KinNora · 24/03/2013 13:00

Just be factual, OWW because if you say something else and he doesn't respond in kind, you'll feel even worse.

lubeybooby · 24/03/2013 13:01

You can bear it oww, I promise you, because he isn't who you thought he was.

You can't bear the thought of splitting with the person he gave the impression he was. But that isn't him is it?

This man is not lovely. Far from it. He can act like that for a day sometimes but it seems to exhaust him and he goes back to shittest bf ever.

OP posts:
lubeybooby · 24/03/2013 13:03

and yes definitely factual

I really hope you get angry about this before you see him rather than emotional. Please, please stop accepting this treatment.

You have given so much, so consistently and got zilch back.

OP posts:
EternalRose · 24/03/2013 13:04

Steps out of lurking...

Oww, I think for me that stands out the most about LM is that when you say you are not happy with something, he doesn't seem to make any suggestions about how that can be changed/improved. His stock response or behaviour seems to be, 'Right, looks like you want to finish it then?' which tells me his whole attitude is 'take me as I am, if you don't like it then you know what to do'. I am VERY familiar with this type of behaviour...Initially the good times outweigh the bad times, but soon they dont because you will NEVER ever feel like things get resolved, you will always go round and round in circles. He knows what he is doing, he wants you to run after him.

Meet him where you feel comfortable...but the way he treats you makes me feel so uncomfortable and because you are such a lovely lady I know you deserve more.

[goes back into lurk mode]

Scrazy · 24/03/2013 13:05

OWW, I'm more in the let him go camp if that is what he is suggesting. I hope it isn't and he steps up but if not you cannot keep feeling the way you have been right from the beginning as far as I can see. You have too much emotionally invested in someone who doesn't seem to want the kind of relationship that you want and deserve. Quite rightly so as you have be seeing each other a while and proper relationships have to move on to grow.

I kept saying that you and LM sound similar to me and my recent ex.
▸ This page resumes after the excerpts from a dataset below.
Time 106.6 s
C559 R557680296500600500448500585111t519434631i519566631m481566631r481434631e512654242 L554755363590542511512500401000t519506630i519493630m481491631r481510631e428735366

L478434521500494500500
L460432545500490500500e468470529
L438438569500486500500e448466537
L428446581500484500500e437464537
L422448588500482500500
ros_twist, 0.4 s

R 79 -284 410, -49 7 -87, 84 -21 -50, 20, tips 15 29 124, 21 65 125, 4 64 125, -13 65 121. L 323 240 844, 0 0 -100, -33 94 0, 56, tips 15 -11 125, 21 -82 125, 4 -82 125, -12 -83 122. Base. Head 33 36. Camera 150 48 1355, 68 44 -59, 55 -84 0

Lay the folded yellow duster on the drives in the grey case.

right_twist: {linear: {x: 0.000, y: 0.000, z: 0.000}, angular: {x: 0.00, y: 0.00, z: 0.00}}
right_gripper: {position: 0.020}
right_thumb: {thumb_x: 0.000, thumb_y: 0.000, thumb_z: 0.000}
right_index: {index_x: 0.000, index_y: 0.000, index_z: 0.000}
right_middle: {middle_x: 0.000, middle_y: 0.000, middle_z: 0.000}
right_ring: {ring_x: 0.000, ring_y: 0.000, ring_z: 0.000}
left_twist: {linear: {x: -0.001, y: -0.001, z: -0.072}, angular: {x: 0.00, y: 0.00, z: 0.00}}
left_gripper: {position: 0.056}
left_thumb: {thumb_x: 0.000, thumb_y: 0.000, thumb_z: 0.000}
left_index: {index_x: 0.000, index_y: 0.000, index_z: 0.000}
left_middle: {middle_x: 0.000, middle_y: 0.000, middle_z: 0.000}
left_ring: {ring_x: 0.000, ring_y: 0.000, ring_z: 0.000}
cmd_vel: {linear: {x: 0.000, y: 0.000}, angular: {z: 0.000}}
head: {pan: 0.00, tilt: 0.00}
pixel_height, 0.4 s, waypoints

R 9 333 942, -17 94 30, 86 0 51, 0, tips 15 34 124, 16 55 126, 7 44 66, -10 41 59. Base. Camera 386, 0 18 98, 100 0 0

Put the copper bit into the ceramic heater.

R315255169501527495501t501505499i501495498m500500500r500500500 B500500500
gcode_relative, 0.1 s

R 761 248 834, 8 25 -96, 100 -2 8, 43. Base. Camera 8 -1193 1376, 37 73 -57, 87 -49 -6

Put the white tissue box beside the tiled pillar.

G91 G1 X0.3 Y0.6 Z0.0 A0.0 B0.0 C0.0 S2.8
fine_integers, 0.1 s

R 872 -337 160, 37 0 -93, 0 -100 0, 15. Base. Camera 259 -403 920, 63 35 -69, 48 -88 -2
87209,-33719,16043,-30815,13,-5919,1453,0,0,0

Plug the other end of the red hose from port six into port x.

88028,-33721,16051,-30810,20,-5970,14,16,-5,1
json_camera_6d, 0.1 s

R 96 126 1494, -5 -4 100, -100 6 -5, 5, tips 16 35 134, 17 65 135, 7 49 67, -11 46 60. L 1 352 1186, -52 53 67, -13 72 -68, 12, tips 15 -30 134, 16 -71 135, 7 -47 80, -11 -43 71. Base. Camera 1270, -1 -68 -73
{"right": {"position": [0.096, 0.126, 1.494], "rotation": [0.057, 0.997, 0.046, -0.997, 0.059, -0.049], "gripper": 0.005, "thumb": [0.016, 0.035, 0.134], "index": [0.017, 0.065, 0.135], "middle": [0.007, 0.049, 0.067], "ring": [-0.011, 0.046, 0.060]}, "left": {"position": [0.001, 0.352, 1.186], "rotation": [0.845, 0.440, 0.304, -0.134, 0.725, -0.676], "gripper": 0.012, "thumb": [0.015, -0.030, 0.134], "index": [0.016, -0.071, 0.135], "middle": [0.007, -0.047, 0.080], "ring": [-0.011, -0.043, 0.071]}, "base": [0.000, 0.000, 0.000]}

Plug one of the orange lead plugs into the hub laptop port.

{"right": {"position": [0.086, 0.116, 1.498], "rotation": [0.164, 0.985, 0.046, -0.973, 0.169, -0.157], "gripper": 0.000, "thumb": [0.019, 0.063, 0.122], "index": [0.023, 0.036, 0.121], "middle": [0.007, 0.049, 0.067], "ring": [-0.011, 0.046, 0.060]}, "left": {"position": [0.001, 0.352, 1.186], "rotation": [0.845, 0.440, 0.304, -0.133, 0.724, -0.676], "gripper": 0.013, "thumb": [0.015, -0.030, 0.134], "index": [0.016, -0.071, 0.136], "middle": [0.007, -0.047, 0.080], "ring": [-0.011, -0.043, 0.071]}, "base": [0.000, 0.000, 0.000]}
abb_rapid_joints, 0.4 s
Except he always kept in touch daily and I never had to chase. He was making me miserable as soon as I left his house because he didn't want a proper relationship with me so I got out. It was hard and I did post now and again about how much I missed him etc and got some excellent advice and support.

I might have a date next weekend. We have progressed onto the dreaded FB now and he wants to ring me. I've haven't met him yet and don't want an awkward phone conversation so have said no, will chat when we meet. Am I being unreasonable to think that if this has put him off I've had a lucky escape and a nice guy wouldn't be put off. I'm not sure it has put him off yet.